The fallout essentially started as soon as Justice Owiny-Dollo took over the office in 2020, but came to public view in 2021 during the hearing of the presidential petition filed by former presidential candidate Robert Kyagulanyi, aka Bobi Wine, challenging President Museveni’s victory in the 2021 polls. It has since been taken to the Constitutional Court. Justice Kisaakye has taken on the entire Judiciary, accusing them of sidelining her to the point of denying her a salary.


POMA appeal

Rumblings aside, litigants would want to see the Supreme Court hearing cases and issuing judgments. One of the cases that the court has not heard is the appeal by the Attorney General challenging the Constitutional Court judgment that annulled the controversial Section 8 of the Public Order Management Act (POMA) that was invoked by police to crush Opposition gatherings.
POMA defines a public meeting as a gathering of two or more people and every organiser is required to fill out a form at a police station. Therein that person has to state his or her name, physical address, postal address, immediate contact, occupation, and age. 
Justice Cheborion Barishaki led the Constitutional Court in nullifying it. He said the provision had become a tool that the police directed to partisan purposes under the guise of preserving public order.

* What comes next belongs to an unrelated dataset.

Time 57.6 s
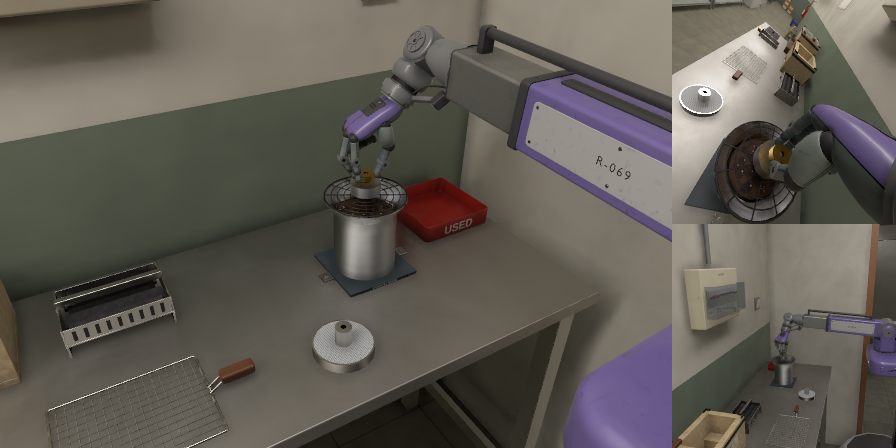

“All efforts must be made by all arms of government to protect this young constitutional democracy. The enactment of Section 8 of POMA by the Legislature following this court’s decision striking down a similar provision in the Police Act was a blatant attempt at disregarding the checks on legislative powers,” Justice Barishaki ruled in a petition filed by Human Rights Network, the Development Network of Indigenous Associations (DENIVA), the Uganda Association of Women Lawyers (FIDA), Butambala County lawmaker Muwanga Kivumbi and Rtd Bishop Zac Niringiye.

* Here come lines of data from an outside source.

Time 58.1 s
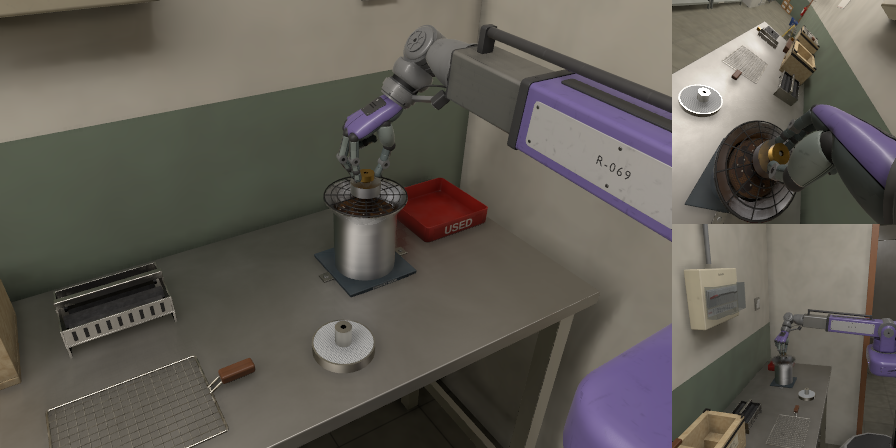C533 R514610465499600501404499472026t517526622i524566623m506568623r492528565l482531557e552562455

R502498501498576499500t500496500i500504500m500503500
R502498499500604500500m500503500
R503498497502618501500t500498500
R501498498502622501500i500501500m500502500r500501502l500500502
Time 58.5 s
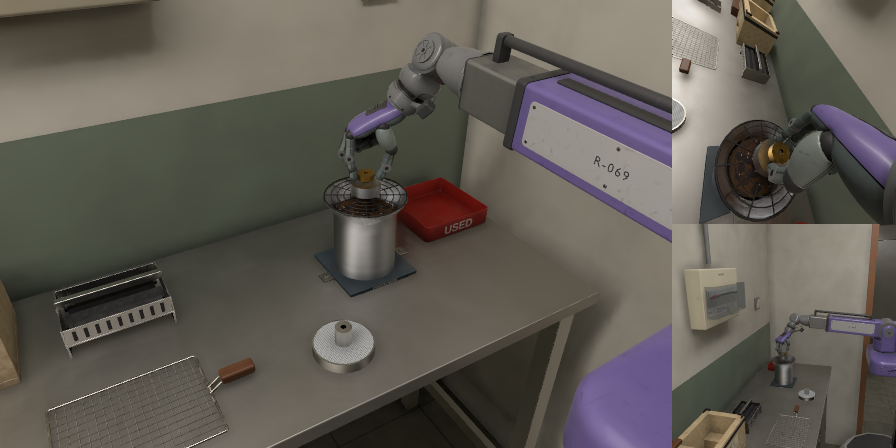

Mr William Byaruhanga, the AG at the time, filed a notice of appeal. He made clear his intention to appeal the judgment. “Take notice the Attorney General being dissatisfied with judgments/orders of Justice Cheborion Barishaki, Justice Geoffrey Kiryabwire, Lady Justice Elizabeth Musoke, and Justice Kenneth Kakuru dated March 26, 2020, intends to appeal to the Supreme Court against judgment.”
Three years later, the Supreme Court has never heard the case and the parties seem to be not interested. 
“I prefer not to comment on the matter,” Mr Onyango Owor, who represented the petitioners at the Constitutional Court, told Monitor.